Johnny’s Selected Seeds gives easement to Maine Farmland Trust

Johnny’s Selected Seeds gives easement to Maine Farmland Trust

March 7, 2012

  |  

Rachel Takir

By Alex Barber, BDN Staff

Posted Feb. 29, 2012, at 7:17 p.m

ALBION, Maine — Johnny’s Selected Seeds of Winslow has given an agricultural conservation easement to the Maine Farmland Trust on a 29-acre parcel of land the company owns in Benton.

The land has been used by Johnny’s Selected Seeds for the past 25 years, said founder and Chairman Rob Johnston Jr.

“We bought it from a landowner [Nellie Alexander of Benton] a year or so ago. It was her request that the land was only to be used [for agricultural purposes] going forward,” said spokesman Ben Sturtevant.

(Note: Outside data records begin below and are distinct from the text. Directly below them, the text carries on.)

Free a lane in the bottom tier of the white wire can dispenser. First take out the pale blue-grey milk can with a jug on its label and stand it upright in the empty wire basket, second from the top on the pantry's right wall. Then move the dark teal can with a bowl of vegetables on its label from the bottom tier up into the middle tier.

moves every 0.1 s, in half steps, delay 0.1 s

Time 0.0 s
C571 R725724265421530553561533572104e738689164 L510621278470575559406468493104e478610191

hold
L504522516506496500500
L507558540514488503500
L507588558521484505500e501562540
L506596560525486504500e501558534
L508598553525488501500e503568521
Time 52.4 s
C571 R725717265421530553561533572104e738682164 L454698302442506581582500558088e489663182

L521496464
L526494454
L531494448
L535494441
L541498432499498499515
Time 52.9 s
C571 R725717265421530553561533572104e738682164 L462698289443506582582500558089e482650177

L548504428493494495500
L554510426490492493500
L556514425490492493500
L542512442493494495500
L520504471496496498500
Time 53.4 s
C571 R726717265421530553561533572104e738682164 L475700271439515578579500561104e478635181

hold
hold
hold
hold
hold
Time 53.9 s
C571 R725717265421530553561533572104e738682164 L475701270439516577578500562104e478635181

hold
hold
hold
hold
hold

Johnston said Johnny’s will continue to use the land as its research facilities where the company does vegetable breeding and vegetable seed production.

It’s the third piece of land Johnny’s has donated to the trust for preservation, said Sturtevant. This latest announcement was made Tuesday.

“We’ve been doing this for four or five years,” said Sturtevant. “It’s kind of a new concept to preserve farmland. Farmers retire and don’t know what to do with their land. Rather than bringing in a big box shopping mall, it’s a way to make sure the land is protected to use as farmland going forward.”

Johnston said that once farmland is transformed for commercial use, it often is ruined for use as good farmland again.

“I think in an enlightened society, we need to place enough value on our land resources and take some statutory measures to preserve it. You have to trade some freedom for that, but that other option is to lose some good farmland,” Johnston said.

Johnston said that putting the land in Benton in a farmland trust ensures it would have to be used for agricultural purposes by any future owners.

Johnny’s Selected Seeds is an employee-owned company and has been in business for 39 years. It sells vegetable, flower and herb seeds, and also sell tools and supplies marketed toward small commercial growers and avid home gardeners, said Sturtevant.